Here’s a breakdown of the money collected thus far and where it went.  (I’ve decided not to include the names of families because of privacy concerns, but for those of you who donated, I will send you their names and story when I pass out ‘thank you’ cards in the next few days when, or if, life slows down.)


Everyone on this list has lost at least their house.  Some have lost their house and car.  Others have lost their house, car, and job.


-Alumni of Villanova who lost her home ($870)

-21-year-old couple from Hawaiian Village ($400)

-Brazilian family of four from the east end of Ventura ($1,600)

-Single mother of two in Ojai ($1,000)

-Family of two on the east end of Ventura ($200)

-Family of two on the east end ($200)

-Couple from Walden surf shop ($335)

-Elderly couple from Santa Paula ($500)

-A brother and sister who each lost their house on the east end of Ventura ($500)

-A farm worker and his family in Upper Ojai ($1,000)

- Single woman who lived in the Harbor View apartments ($400)

*-11 Families who lived (and worked) on a farm in Santa Paula ($1,510)

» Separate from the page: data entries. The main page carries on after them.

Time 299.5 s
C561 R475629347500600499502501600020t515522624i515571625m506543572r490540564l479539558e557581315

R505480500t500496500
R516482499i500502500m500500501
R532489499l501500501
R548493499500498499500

The families who lived on the farm in Santa Paula is where Rhandi and I are currently extending our influence and resources.  I am not asking anything else from this group, but if anyone has any other resources to share, please, please, reach out to me.  My email is Galetto.brian@gmail.com and my Instagram handle is Galetto.b.  Rhandi's contact information is lachanrh@gmail.com and her Facebook page is Rhandi LaChance.


The road to recovery is long and daunting.  However, the support shown from all of you has absolutely helped. Through all the email checking and searching the web this week, I’ll leave you with a favorite quote of mine from Master Sheng Yen, which perfectly sums up this entire relief effort: “When out of gratitude we use our candle to light other people’s candles, the whole room gets brighter. This is why we transfer merit to others. This kind of light is continuous and inexhaustible.”